- Don’t panic.
- Don’t panic if after the first episode you haven’t understood much.
- Don’t panic if you don’t know if you’ve come to the end of the first episode.
- Everything comes to those that wait.
- Everything will be revealed by Linati and Gorman-Gilbert.
- Everything comes in twos and threes.
- If time permits, read Joyce’s A Portrait of the Artist as a Young Man.
- If further time permits, read Homer’s Odyssey.
- If further time permits (after time permitting and further time permitting), read Frank Budgen’s James Joyce and the Making of ‘Ulysses’.
- Time is of the essence as it happens. All events take place on one day, 16 June 1904; ‘Bloomsday’ to later devotees.
- The novel begins twice, once with Stephen’s early morning and once with Bloom’s.
- The novel ends twice, once with Stephen and Bloom having ‘found’ each other and once with Molly’s soliloquy in bed.
- The novel’s space also matters.
- The Blooms live at number 7 Eccles Street on the north side of Dublin; Stephen is staying at the Martello Tower 9 miles south of Dublin on the coast at Sandycove (where the novel begins).

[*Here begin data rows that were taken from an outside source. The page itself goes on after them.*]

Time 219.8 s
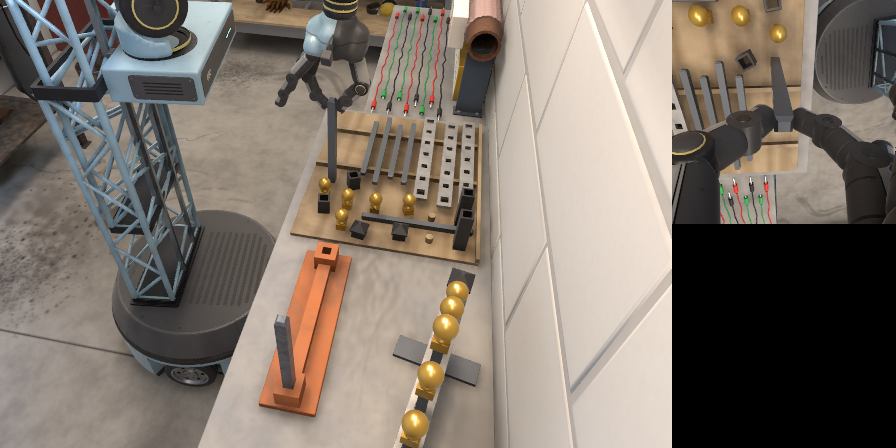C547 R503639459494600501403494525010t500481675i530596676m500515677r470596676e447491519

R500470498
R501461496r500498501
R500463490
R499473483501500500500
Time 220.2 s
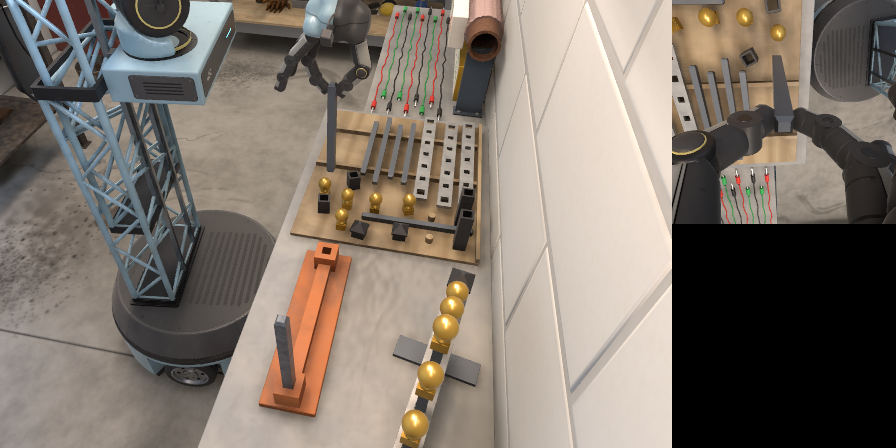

- Bloom is an advertising agent, Stephen for the time being a school-teacher. Dublin is where they meet.
- Consult the Linati schema and the Gilbert-Gorman plan.
- Begin now.
- I will. Yes.
A condensed version of a handout David Pierce gave to his students as preparation for reading Ulysses. It must be twenty years since I read A Portrait of the Artist as a Young Man. My next reading stop.